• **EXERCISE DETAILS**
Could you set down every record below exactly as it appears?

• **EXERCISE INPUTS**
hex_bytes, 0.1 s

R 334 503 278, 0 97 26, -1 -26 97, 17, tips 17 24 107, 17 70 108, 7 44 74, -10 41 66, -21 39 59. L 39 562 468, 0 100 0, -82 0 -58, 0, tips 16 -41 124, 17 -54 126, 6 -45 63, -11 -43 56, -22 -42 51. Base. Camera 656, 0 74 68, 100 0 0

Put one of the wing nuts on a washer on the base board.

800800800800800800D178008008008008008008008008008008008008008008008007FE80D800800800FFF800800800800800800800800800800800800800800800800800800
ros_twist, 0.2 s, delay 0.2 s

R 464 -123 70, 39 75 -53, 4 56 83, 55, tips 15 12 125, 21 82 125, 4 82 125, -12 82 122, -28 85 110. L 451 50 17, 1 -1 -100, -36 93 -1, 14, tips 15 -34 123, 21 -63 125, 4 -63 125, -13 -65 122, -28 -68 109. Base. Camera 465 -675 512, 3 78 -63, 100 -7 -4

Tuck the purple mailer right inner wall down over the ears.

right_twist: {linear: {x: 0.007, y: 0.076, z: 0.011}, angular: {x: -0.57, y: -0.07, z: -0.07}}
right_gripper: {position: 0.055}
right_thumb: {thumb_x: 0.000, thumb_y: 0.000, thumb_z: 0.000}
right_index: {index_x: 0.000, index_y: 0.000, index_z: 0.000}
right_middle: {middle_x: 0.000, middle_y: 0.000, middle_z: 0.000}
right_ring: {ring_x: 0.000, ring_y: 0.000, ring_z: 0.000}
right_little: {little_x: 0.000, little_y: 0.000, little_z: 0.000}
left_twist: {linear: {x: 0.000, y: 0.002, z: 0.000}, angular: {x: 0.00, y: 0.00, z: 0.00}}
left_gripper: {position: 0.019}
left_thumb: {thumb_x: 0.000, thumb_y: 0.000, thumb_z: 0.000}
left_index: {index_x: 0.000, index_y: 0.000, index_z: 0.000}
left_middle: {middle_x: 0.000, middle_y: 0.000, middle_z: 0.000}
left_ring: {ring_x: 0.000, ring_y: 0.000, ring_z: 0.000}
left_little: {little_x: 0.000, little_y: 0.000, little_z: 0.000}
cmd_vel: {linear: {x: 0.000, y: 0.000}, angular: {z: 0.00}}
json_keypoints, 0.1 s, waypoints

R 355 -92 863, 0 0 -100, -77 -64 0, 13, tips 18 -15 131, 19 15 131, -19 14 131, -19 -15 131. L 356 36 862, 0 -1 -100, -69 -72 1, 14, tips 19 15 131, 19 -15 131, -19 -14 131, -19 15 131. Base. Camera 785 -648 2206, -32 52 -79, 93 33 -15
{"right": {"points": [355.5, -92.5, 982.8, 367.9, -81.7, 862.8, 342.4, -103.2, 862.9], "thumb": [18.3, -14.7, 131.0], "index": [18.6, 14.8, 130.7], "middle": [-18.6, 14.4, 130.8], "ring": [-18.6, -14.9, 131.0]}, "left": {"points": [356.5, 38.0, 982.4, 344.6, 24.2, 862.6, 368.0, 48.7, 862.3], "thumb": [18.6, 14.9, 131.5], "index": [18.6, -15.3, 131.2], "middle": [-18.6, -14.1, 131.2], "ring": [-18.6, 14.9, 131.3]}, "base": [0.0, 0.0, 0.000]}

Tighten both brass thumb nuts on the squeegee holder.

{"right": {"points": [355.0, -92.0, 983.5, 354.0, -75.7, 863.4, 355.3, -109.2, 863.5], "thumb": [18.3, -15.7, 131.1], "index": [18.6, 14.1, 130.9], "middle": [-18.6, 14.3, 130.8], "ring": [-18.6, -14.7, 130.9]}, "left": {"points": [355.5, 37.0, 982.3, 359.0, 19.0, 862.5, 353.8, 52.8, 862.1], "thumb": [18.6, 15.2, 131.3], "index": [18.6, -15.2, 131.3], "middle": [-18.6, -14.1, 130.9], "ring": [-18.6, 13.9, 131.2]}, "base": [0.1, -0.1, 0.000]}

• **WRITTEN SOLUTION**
hex_bytes, 0.1 s

R 334 503 278, 0 97 26, -1 -26 97, 17, tips 17 24 107, 17 70 108, 7 44 74, -10 41 66, -21 39 59. L 39 562 468, 0 100 0, -82 0 -58, 0, tips 16 -41 124, 17 -54 126, 6 -45 63, -11 -43 56, -22 -42 51. Base. Camera 656, 0 74 68, 100 0 0

Put one of the wing nuts on a washer on the base board.

800800800800800800D178008008008008008008008008008008008008008008008007FE80D800800800FFF800800800800800800800800800800800800800800800800800800
ros_twist, 0.2 s, delay 0.2 s

R 464 -123 70, 39 75 -53, 4 56 83, 55, tips 15 12 125, 21 82 125, 4 82 125, -12 82 122, -28 85 110. L 451 50 17, 1 -1 -100, -36 93 -1, 14, tips 15 -34 123, 21 -63 125, 4 -63 125, -13 -65 122, -28 -68 109. Base. Camera 465 -675 512, 3 78 -63, 100 -7 -4

Tuck the purple mailer right inner wall down over the ears.

right_twist: {linear: {x: 0.007, y: 0.076, z: 0.011}, angular: {x: -0.57, y: -0.07, z: -0.07}}
right_gripper: {position: 0.055}
right_thumb: {thumb_x: 0.000, thumb_y: 0.000, thumb_z: 0.000}
right_index: {index_x: 0.000, index_y: 0.000, index_z: 0.000}
right_middle: {middle_x: 0.000, middle_y: 0.000, middle_z: 0.000}
right_ring: {ring_x: 0.000, ring_y: 0.000, ring_z: 0.000}
right_little: {little_x: 0.000, little_y: 0.000, little_z: 0.000}
left_twist: {linear: {x: 0.000, y: 0.002, z: 0.000}, angular: {x: 0.00, y: 0.00, z: 0.00}}
left_gripper: {position: 0.019}
left_thumb: {thumb_x: 0.000, thumb_y: 0.000, thumb_z: 0.000}
left_index: {index_x: 0.000, index_y: 0.000, index_z: 0.000}
left_middle: {middle_x: 0.000, middle_y: 0.000, middle_z: 0.000}
left_ring: {ring_x: 0.000, ring_y: 0.000, ring_z: 0.000}
left_little: {little_x: 0.000, little_y: 0.000, little_z: 0.000}
cmd_vel: {linear: {x: 0.000, y: 0.000}, angular: {z: 0.00}}
json_keypoints, 0.1 s, waypoints

R 355 -92 863, 0 0 -100, -77 -64 0, 13, tips 18 -15 131, 19 15 131, -19 14 131, -19 -15 131. L 356 36 862, 0 -1 -100, -69 -72 1, 14, tips 19 15 131, 19 -15 131, -19 -14 131, -19 15 131. Base. Camera 785 -648 2206, -32 52 -79, 93 33 -15
{"right": {"points": [355.5, -92.5, 982.8, 367.9, -81.7, 862.8, 342.4, -103.2, 862.9], "thumb": [18.3, -14.7, 131.0], "index": [18.6, 14.8, 130.7], "middle": [-18.6, 14.4, 130.8], "ring": [-18.6, -14.9, 131.0]}, "left": {"points": [356.5, 38.0, 982.4, 344.6, 24.2, 862.6, 368.0, 48.7, 862.3], "thumb": [18.6, 14.9, 131.5], "index": [18.6, -15.3, 131.2], "middle": [-18.6, -14.1, 131.2], "ring": [-18.6, 14.9, 131.3]}, "base": [0.0, 0.0, 0.000]}

Tighten both brass thumb nuts on the squeegee holder.

{"right": {"points": [355.0, -92.0, 983.5, 354.0, -75.7, 863.4, 355.3, -109.2, 863.5], "thumb": [18.3, -15.7, 131.1], "index": [18.6, 14.1, 130.9], "middle": [-18.6, 14.3, 130.8], "ring": [-18.6, -14.7, 130.9]}, "left": {"points": [355.5, 37.0, 982.3, 359.0, 19.0, 862.5, 353.8, 52.8, 862.1], "thumb": [18.6, 15.2, 131.3], "index": [18.6, -15.2, 131.3], "middle": [-18.6, -14.1, 130.9], "ring": [-18.6, 13.9, 131.2]}, "base": [0.1, -0.1, 0.000]}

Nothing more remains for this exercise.